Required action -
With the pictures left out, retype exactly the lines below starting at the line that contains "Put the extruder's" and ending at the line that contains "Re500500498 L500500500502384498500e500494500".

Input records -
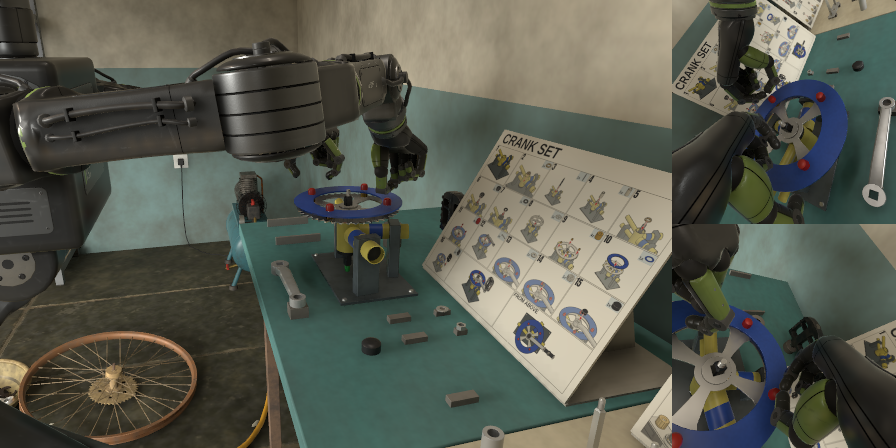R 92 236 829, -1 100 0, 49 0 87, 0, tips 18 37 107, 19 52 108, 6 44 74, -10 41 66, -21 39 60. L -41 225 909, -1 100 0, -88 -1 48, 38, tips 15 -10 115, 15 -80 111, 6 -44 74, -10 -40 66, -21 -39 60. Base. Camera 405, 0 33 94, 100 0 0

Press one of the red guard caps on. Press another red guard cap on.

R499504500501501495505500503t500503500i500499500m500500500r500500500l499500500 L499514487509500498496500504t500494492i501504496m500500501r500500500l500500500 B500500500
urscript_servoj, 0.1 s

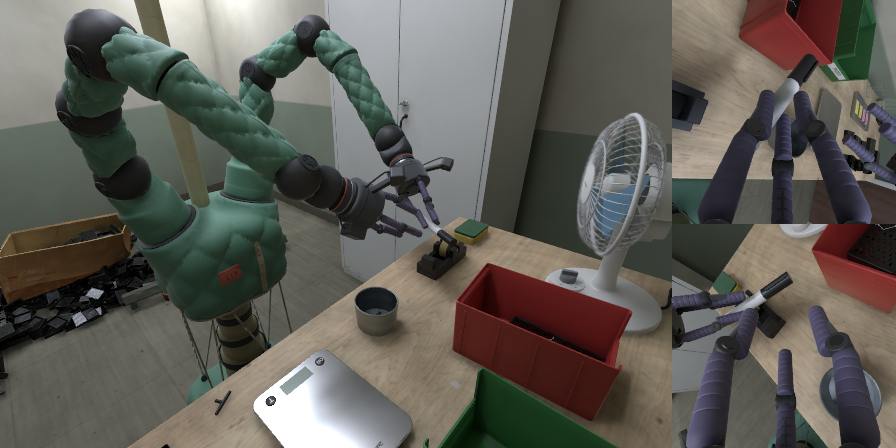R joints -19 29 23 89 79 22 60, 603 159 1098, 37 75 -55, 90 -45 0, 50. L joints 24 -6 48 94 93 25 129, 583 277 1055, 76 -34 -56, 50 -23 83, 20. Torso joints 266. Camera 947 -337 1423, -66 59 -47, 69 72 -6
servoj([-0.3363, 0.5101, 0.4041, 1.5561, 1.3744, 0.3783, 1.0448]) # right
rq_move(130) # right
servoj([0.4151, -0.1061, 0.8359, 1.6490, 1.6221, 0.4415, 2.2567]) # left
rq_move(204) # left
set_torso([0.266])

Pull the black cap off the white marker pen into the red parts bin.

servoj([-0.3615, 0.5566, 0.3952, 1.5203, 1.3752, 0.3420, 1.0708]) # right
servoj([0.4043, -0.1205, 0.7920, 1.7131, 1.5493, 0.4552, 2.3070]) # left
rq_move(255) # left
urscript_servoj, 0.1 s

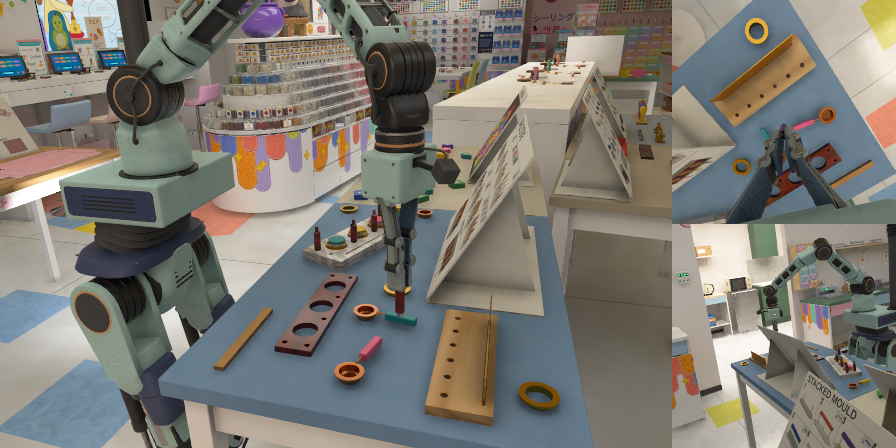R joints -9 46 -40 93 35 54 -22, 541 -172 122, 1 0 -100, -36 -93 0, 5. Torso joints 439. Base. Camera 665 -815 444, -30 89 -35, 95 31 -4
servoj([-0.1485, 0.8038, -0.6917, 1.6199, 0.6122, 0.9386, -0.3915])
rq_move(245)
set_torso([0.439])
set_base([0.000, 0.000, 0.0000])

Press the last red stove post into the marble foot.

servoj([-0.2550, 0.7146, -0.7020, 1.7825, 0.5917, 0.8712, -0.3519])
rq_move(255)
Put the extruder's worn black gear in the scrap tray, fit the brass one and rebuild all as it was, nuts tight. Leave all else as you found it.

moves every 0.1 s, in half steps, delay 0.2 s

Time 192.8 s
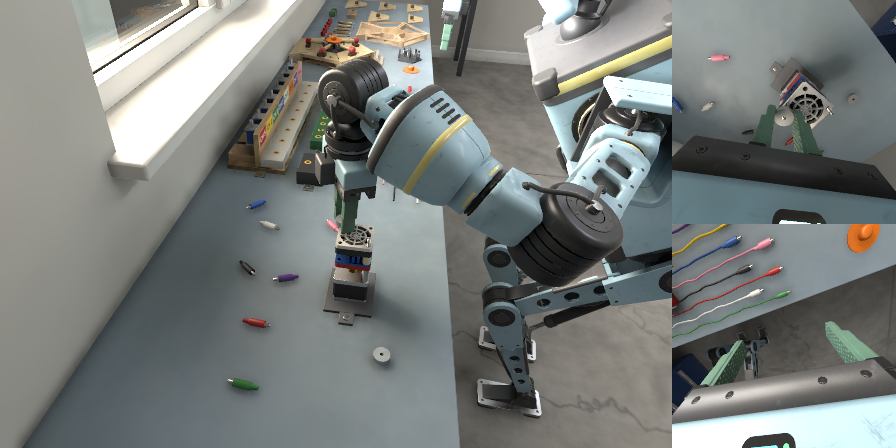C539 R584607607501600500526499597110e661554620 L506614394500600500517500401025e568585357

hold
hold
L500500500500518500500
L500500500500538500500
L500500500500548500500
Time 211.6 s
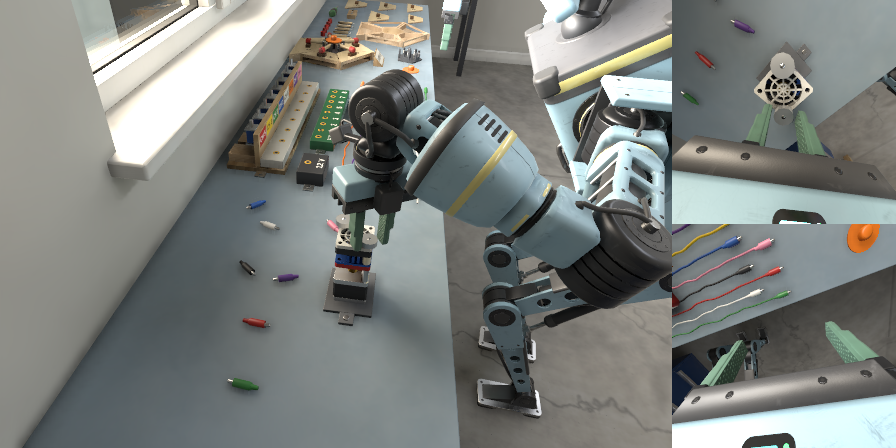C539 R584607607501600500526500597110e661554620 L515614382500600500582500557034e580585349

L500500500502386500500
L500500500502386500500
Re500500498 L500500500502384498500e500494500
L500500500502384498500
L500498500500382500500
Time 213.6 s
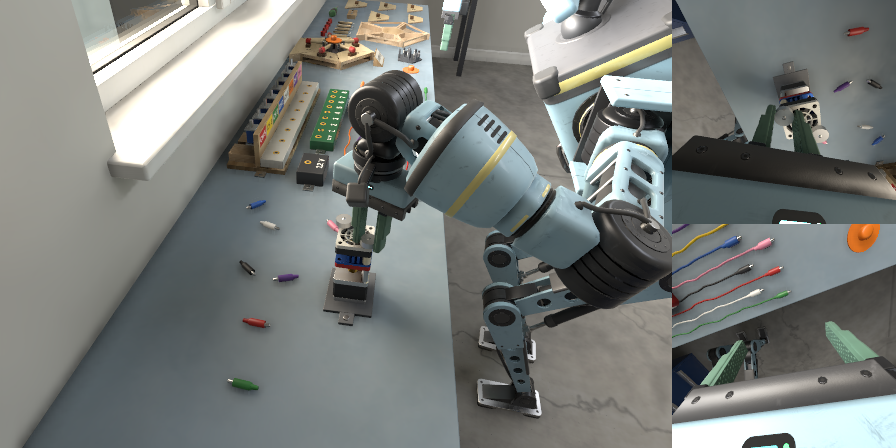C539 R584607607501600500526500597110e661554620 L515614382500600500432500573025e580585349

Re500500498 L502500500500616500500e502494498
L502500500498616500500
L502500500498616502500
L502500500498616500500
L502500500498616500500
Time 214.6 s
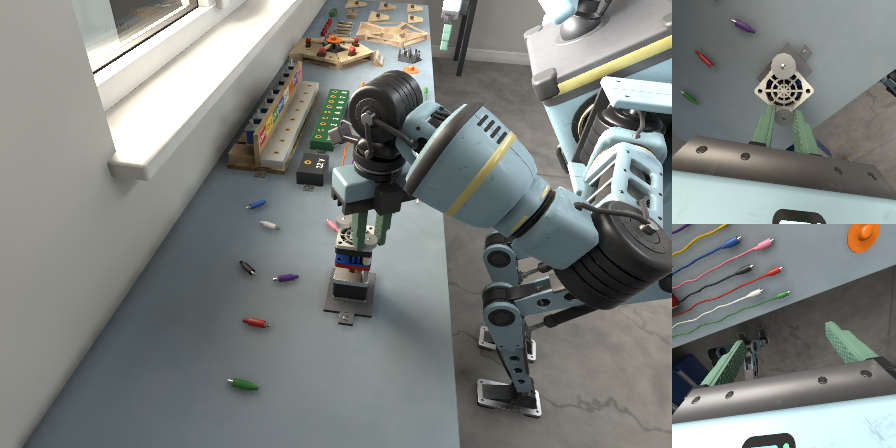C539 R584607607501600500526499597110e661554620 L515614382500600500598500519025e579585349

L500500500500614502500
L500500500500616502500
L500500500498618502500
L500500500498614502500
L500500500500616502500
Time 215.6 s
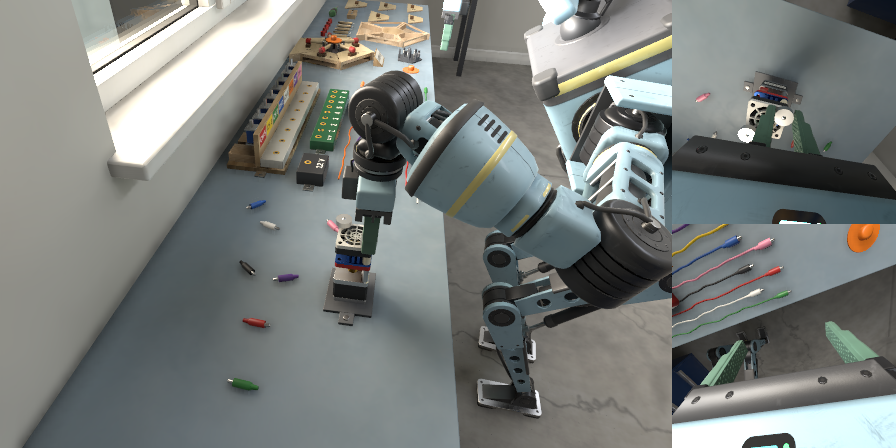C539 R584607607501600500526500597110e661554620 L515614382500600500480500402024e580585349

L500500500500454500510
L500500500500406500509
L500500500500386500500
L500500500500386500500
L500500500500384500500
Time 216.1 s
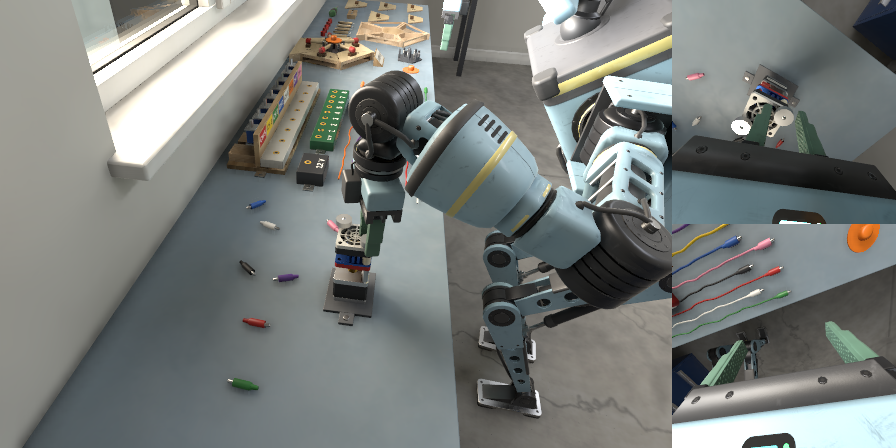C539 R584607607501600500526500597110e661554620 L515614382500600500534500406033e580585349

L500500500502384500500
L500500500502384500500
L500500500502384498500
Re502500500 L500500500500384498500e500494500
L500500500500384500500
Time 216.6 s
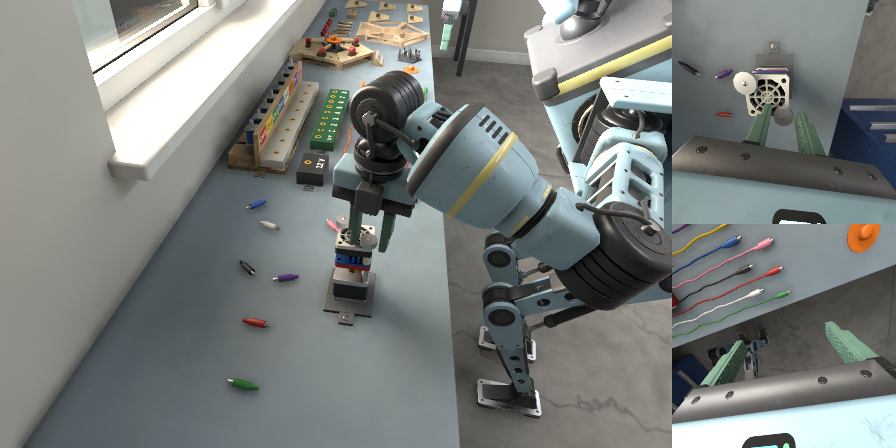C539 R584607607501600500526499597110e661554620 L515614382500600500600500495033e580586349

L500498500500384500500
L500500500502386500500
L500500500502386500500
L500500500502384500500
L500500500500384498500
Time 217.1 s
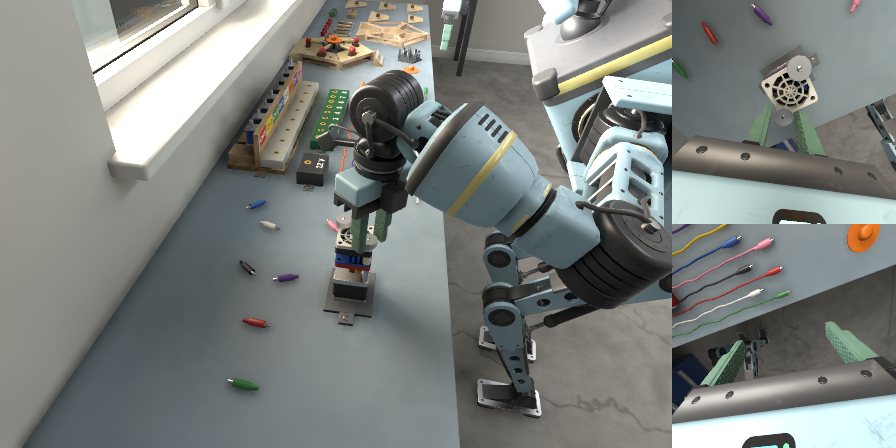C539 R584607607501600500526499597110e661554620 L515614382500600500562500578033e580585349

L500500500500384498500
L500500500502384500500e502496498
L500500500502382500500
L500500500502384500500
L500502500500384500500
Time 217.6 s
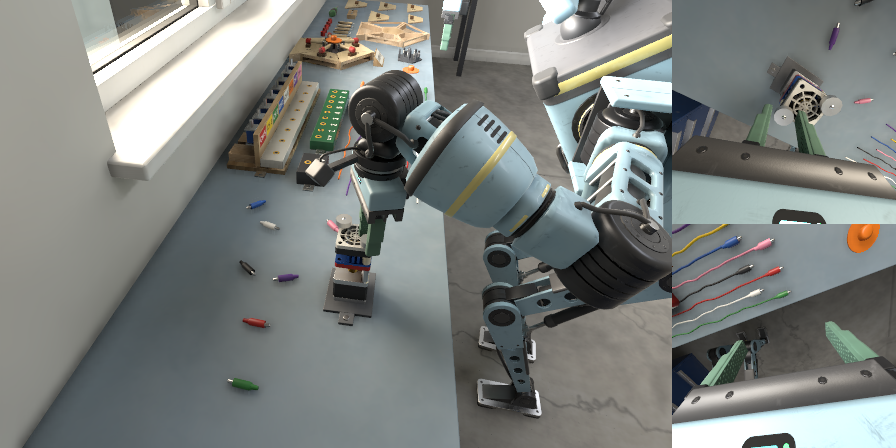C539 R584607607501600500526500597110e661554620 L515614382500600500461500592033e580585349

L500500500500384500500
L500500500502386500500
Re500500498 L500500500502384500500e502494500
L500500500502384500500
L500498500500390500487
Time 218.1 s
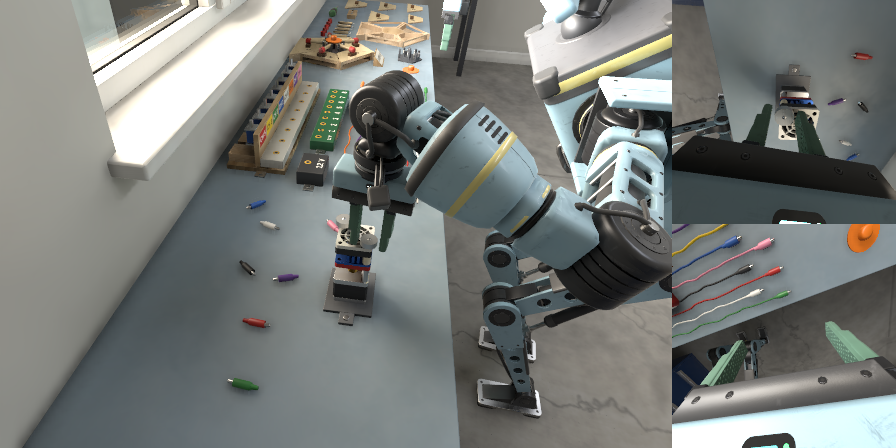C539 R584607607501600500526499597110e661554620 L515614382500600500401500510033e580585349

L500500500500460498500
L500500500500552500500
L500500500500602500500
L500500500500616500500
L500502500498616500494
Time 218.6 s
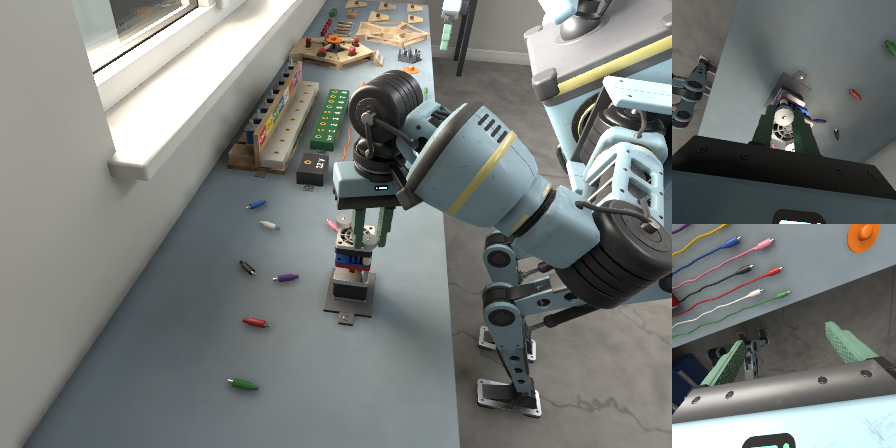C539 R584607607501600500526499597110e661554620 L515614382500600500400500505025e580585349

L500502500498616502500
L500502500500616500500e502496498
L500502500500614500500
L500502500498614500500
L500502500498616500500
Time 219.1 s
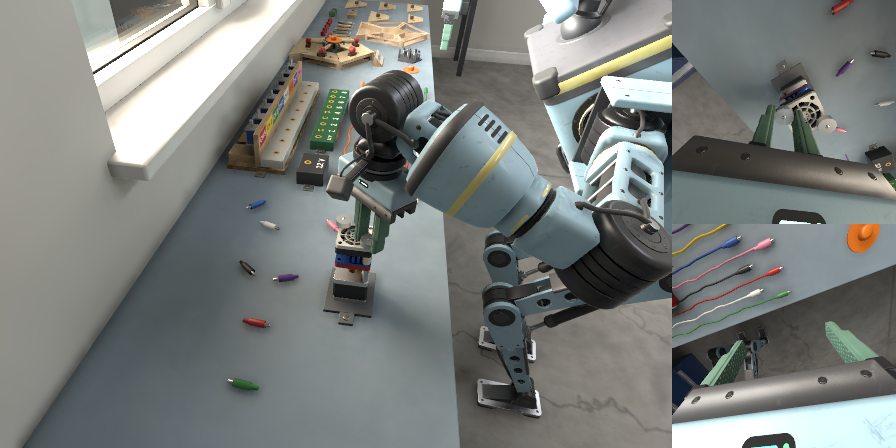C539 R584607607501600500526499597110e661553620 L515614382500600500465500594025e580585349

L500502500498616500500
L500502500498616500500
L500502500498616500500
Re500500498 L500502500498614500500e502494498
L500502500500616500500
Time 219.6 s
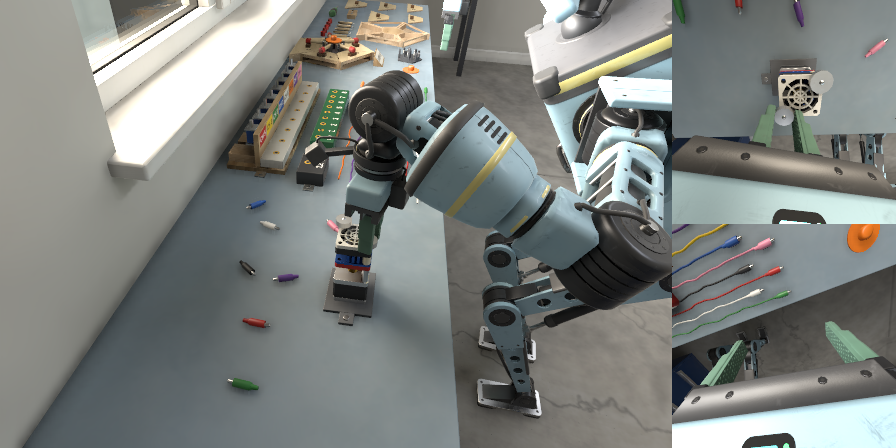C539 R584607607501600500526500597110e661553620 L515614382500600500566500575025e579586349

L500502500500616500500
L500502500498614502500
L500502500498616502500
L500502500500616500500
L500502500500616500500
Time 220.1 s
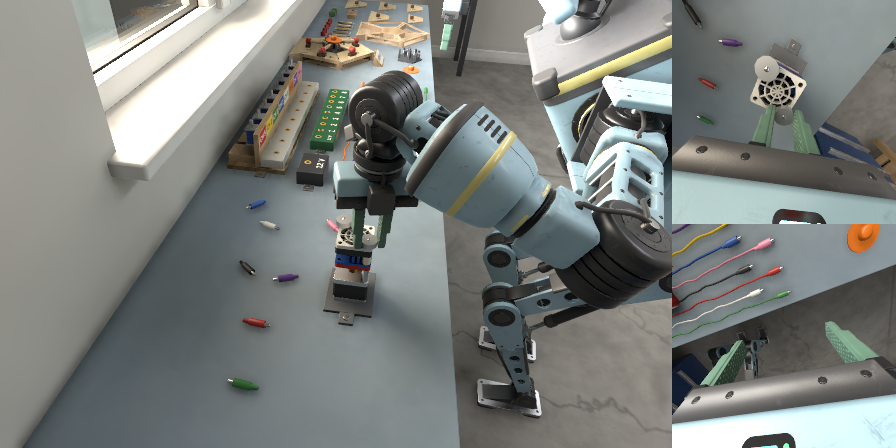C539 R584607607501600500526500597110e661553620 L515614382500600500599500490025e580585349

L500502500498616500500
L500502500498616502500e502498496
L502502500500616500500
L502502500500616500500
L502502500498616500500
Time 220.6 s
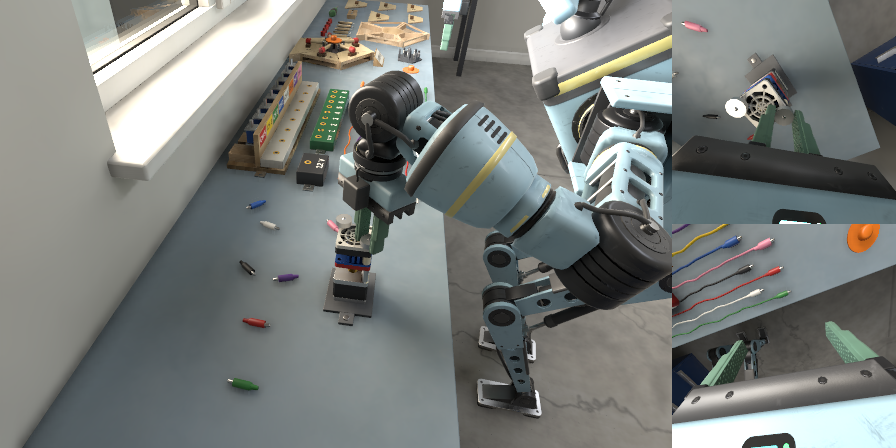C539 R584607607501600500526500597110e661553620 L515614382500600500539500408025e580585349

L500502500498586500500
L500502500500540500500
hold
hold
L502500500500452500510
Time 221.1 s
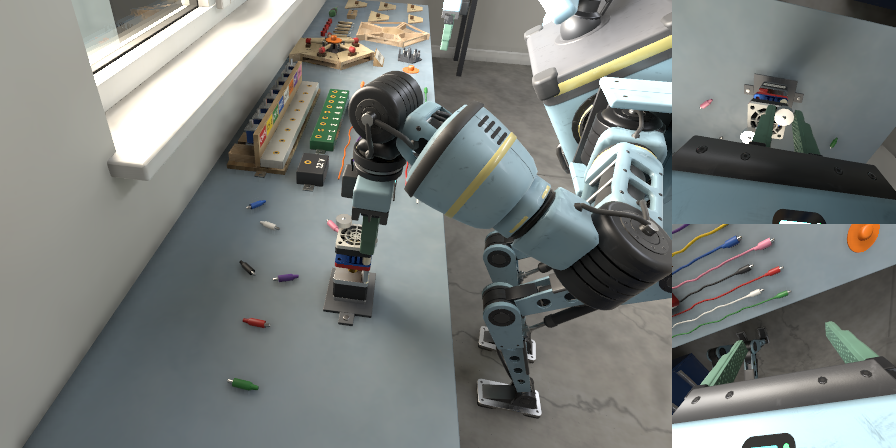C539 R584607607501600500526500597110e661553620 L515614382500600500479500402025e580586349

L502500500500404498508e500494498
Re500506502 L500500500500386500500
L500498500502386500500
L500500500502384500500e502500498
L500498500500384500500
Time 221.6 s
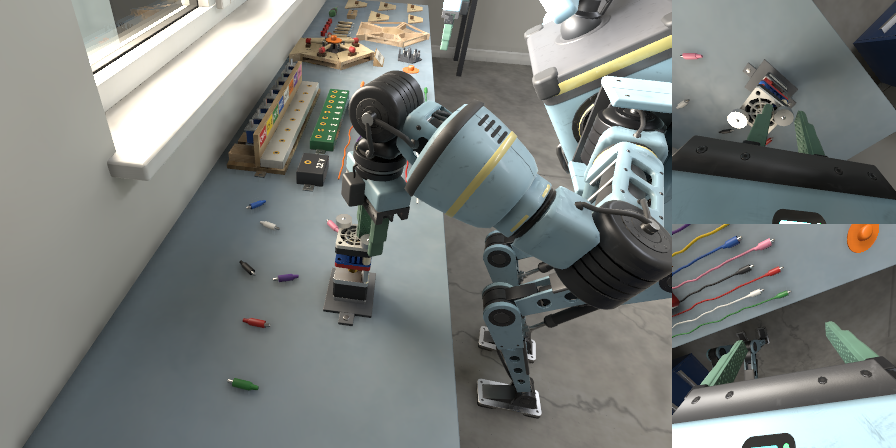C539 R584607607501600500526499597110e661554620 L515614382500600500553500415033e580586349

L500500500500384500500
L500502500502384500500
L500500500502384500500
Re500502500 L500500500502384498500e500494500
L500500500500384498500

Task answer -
Put the extruder's worn black gear in the scrap tray, fit the brass one and rebuild all as it was, nuts tight. Leave all else as you found it.

moves every 0.1 s, in half steps, delay 0.2 s

Time 192.8 s
C539 R584607607501600500526499597110e661554620 L506614394500600500517500401025e568585357

hold
hold
L500500500500518500500
L500500500500538500500
L500500500500548500500
Time 211.6 s
C539 R584607607501600500526500597110e661554620 L515614382500600500582500557034e580585349

L500500500502386500500
L500500500502386500500
Re500500498 L500500500502384498500e500494500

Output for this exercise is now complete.